When the Boston Bruins Won Their First Stanley Cup. Twice.
The Boston Bruins claimed their first Stanley Cup in Montreal on a Saturday night in March 1929, sweeping aside the mighty Canadiens. Back home, a crowd of 3,000 met the team’s train at North Station.
Then again, the series with Montreal was only a semi-final. Any doubts to their hold on the trophy were put to rest six days later, when the Bruins definitively won the Cup, conquering the Rangers in New York.
Two Stanley Cups in a week? It’s complicated. And it’s not something that is reflected in the records, either: Those distinctly show that the Bruins have won six championships (so far), not seven.
And yet 90 years before the Bruins were attempting to win this year’s Cup finals and extend a run of Boston-area pro sports dominance, a brief confusion in the hockey continuum seemed to present the Bruins, at least by some accounts, with the opportunity for a one-of-a-kind Stanley Cup double.
The 1928-29 season was a banner year for the 12-year-old N.H.L. From just four teams in the 1923-24 season, the league had spread to 10 cities, six in the United States. Overall attendance was up by 22 percent from the previous season, with the Bruins rated the biggest draw.
They were the first American team to join the N.H.L., bankrolled by the grocery magnate Charles Adams. His first hire in 1924 was Art Ross, a 38-year-old Montrealer with a reputation as a genius of hockey strategy and innovation who had also won two Stanley Cups earlier as a player.
First awarded in 1893 by Lord Stanley, Canada’s governor-general, hockey’s most coveted prize was, originally, a challenge cup intended to reward the best Canadian team, regardless of league.
From 1918 on, however, the Stanley Cup finals pitted the champion of the new N.H.L. against the best team from western Canada. That arrangement lasted through 1926, after which only N.H.L. teams played for the Cup.
Still, in 1927, N.H.L. President Frank Calder believed (so he said) in the Cup’s original mandate, and that any serious challenger deemed worthy by the trustees should be allowed to play for it. He told an Ottawa audience that he favored a competition beyond the N.H.L. schedule, whereby any team in North America, amateur or professional, might take a run at the championship.
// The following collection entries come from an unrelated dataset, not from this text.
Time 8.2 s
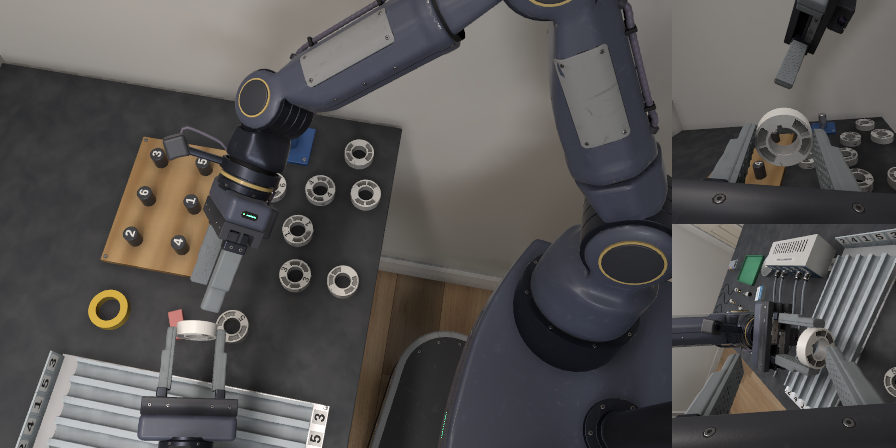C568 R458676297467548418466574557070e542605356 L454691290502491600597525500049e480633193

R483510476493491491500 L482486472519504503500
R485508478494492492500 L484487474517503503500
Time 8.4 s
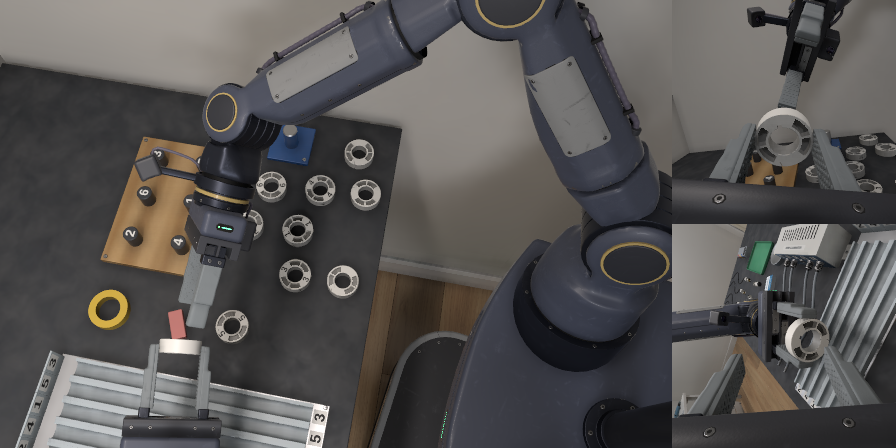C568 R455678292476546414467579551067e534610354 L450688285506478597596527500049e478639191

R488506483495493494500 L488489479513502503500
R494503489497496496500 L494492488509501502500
In the spring of 1928, the Bruins and the Canadiens ended up atop their respective regular-season divisions, the American and Canadian. But both teams faltered on the road to the finals, allowing the Rangers to take the Cup.
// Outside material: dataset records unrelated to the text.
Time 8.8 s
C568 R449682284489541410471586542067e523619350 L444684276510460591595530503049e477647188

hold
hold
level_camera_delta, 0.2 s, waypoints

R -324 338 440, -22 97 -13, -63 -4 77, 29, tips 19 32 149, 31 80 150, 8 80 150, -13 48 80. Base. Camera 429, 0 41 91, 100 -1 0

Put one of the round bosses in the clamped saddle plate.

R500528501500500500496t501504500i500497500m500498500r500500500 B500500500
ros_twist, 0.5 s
Come September 1928, Calder and N.H.L.’s governors prepared for the new season by revamping the playoff system. To ensure that at least one top-performing team made it to the finals, the new format saw divisional leaders granted byes to a semifinal that would send one of them on to vie for the Cup against the team that survived a two-round playoff among the best of the rest. The purported architect of this new ordering? Boston’s Ross.
Six months later, at the end of the N.H.L.’s 44-game regular season, Boston and Montreal had once again finished first in their divisions. The Bruins lined up eight future Hall-of-Famers that year, including the superstar defenseman Eddie Shore, the rookie goaltender Tiny Thompson, and forwards Cooney Weiland and Dit Clapper.
When the Bruins prevailed in their series against Montreal, a headline in The Boston Globe declared them “Winners of the Historic Stanley Cup.” A careful explanation followed: because this was a battle of divisional champs, the sacred trophy was indeed won. Then the competition would enter its “challenge phase,” with the new champions defending their claim against the winner of the other semifinal.
No Canadian newspaper seems to have reported any of this, despite The Globe’s assertion that the ruling was Frank Calder’s own. Within a few days, the newspaper changed key: maybe the Bruins hadn’t “gained actual possession” of Canada’s Cup, but it was absolutely “theirs theoretically.”
The confusion didn’t last long: Against the defending champion Rangers, in the first finals with no Canadian team, Boston took the best-of-three final series in a brisk sweep.
Training home again, this time from New York, the Bruins pulled into Boston’s South Station. But it was early Saturday morning, and no throng awaited the actual champions.
The Bruins took hold of the coveted Cup three days later at a banquet at the Copley Plaza Hotel.
Canada remained calm. One Vancouver newspaper, The Province, ran a single-sentence editorial on the nation’s behalf, writing, “Players imported from Canada won the Stanley Cup for Boston.”